El Món ha tenido acceso a una de las dos respuestas, pero ha podido confirmar que el texto de respuesta es exactamente igual para ambas peticiones. Tras recibir las quejas y analizar el contenido y el contexto de difusión de la campaña, el Pleno del Consell de l’Audiovisual de Catalunya traslada a las partes que el organismo «constata, por mayoría de sus miembros, que la publicidad objeto de la queja no vulnera la normativa vigente en materia audiovisual».

«Una iniciativa de relevancia pública»
La mayoría del pleno del Consell defiende que en el artículo 109.2 de la ley de la comunicación audiovisual de Cataluña, que establece que la publicidad institucional emitida por radio y televisión “solo puede tener por objeto la información sobre los servicios públicos” se debe interpretar conjuntamente con el resto de la normativa, y en particular, con la Ley 18/2000, de 29 de diciembre, de publicidad institucional, que establece el régimen jurídico de las campañas promovidas por las administraciones públicas de Cataluña.
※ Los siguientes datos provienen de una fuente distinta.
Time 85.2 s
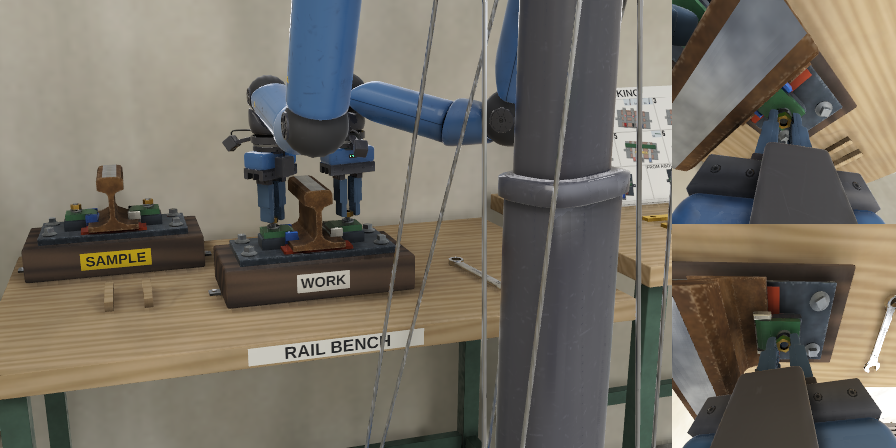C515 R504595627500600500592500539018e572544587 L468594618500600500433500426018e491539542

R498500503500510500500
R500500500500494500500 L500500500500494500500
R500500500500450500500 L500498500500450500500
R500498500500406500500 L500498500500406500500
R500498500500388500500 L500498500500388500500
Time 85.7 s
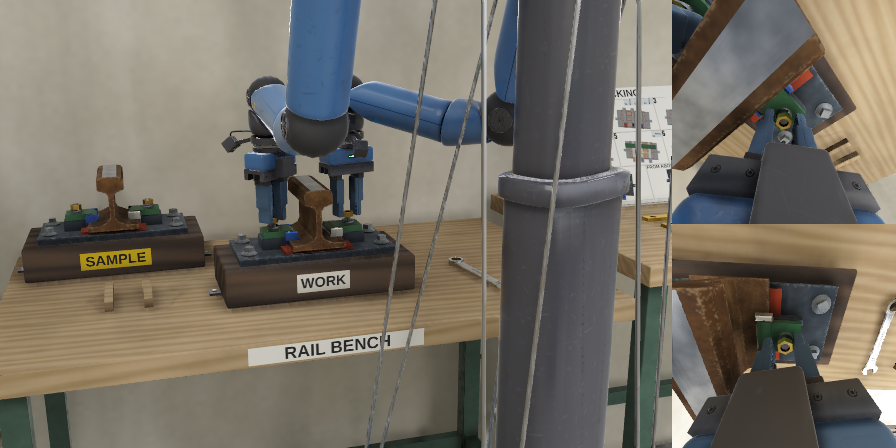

En este sentido, el CAC expone que «la referencia a los servicios públicos no se limita estrictamente a la información sobre la prestación concreta de estos servicios, sino que puede comprender también la difusión de la información relativa a iniciativas institucionales o políticas públicas que inciden en la organización, el funcionamiento o la financiación de los servicios públicos».
Asimismo, el organismo hace saber a las partes interesadas que la campaña analizada tiene por objeto «la difusión de información relativa a un proyecto de reforma del modelo de financiación, cuestión que presenta una incidencia directa en la capacidad de financiación de políticas públicas vinculadas a servicios esenciales como la salud, la vivienda, la seguridad o el transporte». «En este contexto, la campaña se interpreta como una acción de comunicación institucional destinada a informar a la ciudadanía sobre una iniciativa de relevancia pública», concluye.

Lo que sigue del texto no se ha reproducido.